Así se recuperó de la basura uno de mis cuentos que ha recibido uno de los mejores elogios de la crítica y, sobre todo, de los lectores. Sin embargo, esa experiencia no me sirvió para no seguir rompiendo los originales que no me parecen publicables, sino que me enseño que es necesario romperlos de tal modo que no se puedan remendar nunca.

Romper los cuentos es algo irremediable, porque escribirlos es como vaciar concreto. En cambio, escribir una novela es como pegar ladrillos. Quiere esto decir que si un cuento no fragua en la primera tentativa en mejor no insistir. Una novela es más fácil: Se vuelve a empezar. Esto es lo que ha ocurrido ahora. Ni el tono, ni el estilo, ni el carácter de los personajes eran los adecuados para la novela que había dejado a medias. Pero aquí también la explicación es una sola: Ni yo mismo me la creía. Tratando de encontrar la solución volví a leer dos libros que suponía útiles. El primero fue “La Educación Sentimental”, de Flaubert, que no leía desde los remotos insomnios de la Universidad, y sólo me sirvió ahora para eludir algunas analogías que hubieran resultado sospechosas. Pero no me resolvió el problema. El otro libro que volví a leer fue “La Casa de las Bellas Dormidas” de Yasunari Kawabata, que me había golpeado en el alma hace unos tres años y que sigue siendo un libro hermoso. Pero esta vez no me sirvió de nada, porque yo andaba buscando pistas sobre el comportamiento sexual de los ancianos, pero el que encontré en el libro es el de los ancianos japoneses, que al parecer es tan raro como todo japonés, y desde luego no tiene que ver con el comportamiento sexual de los ancianos caribes.
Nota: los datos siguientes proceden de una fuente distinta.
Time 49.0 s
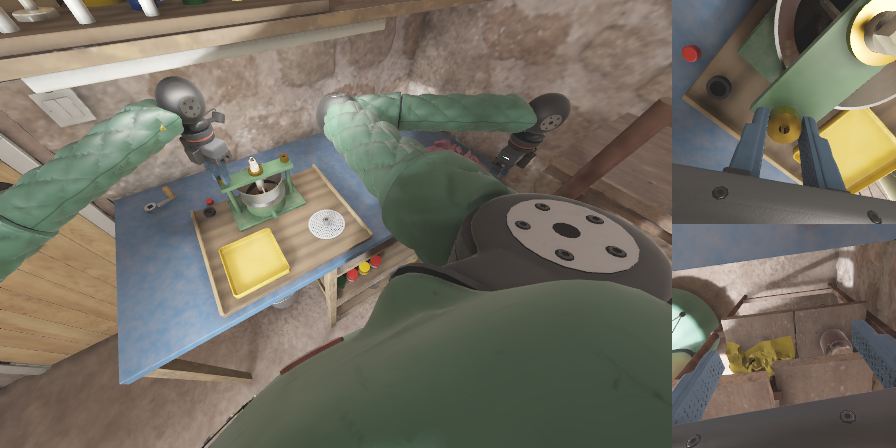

Cuando conté mi preocupación en la mesa, uno de mis hijos –el que tiene más sentido práctico- me dijo: “Espera unos años más y lo averiguarás con tu propia experiencia”. Pero el otro que es artista, fue más concreto: “Vuelve a leer ‘Los Sufrimientos del Joven Werther”, me dijo, sin el menor rastro de burla en la voz. Lo intenté, en efecto, no sólo porque soy un padre muy obediente, sino porque de verás pensé que la famosa novela de Goethe podía serme útil. Pero la verdad es que en esta ocasión no terminé llorando en su entierro miserable, como me ocurrió la primera vez, sino que no logré pasar la octava carta, que es aquella en la que el joven atribulado le cuenta a su amigo Guillermo cómo empieza a sentirse feliz en su cabaña solitaria. En este punto me encuentro, de modo que no es raro que tenga que morderme la lengua para no preguntar a todo el me encuentro: “Dime una cosa, hermano: ¿Cómo carajo se escribe una novela?”.
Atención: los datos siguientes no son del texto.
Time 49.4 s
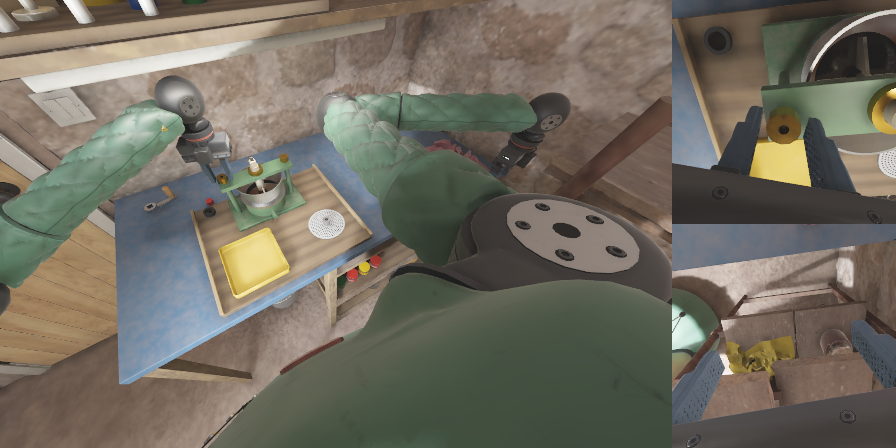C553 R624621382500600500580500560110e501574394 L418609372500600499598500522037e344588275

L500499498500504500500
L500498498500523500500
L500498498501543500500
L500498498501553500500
Alguna vez leí un libro, o vi una película, o alguien me conto un hecho real, con el siguiente argumento: Un oficial de Marina metió de contrabando a su amada en el camarote de un barco de guerra, y vivieron un amor desaforado dentro de aquel recinto opresivo, sin que nadie los descubriera, durante varios años. A quien sepa quién es el autor de esta bellísima historia le ruego que me lo haga saber de urgencia, pues lo he preguntado a tantos y tantos que no lo saben, que ya empiezo a sospechar que a lo mejor se me ocurrió a mí alguna vez y ya no lo recuerdo. Gracias.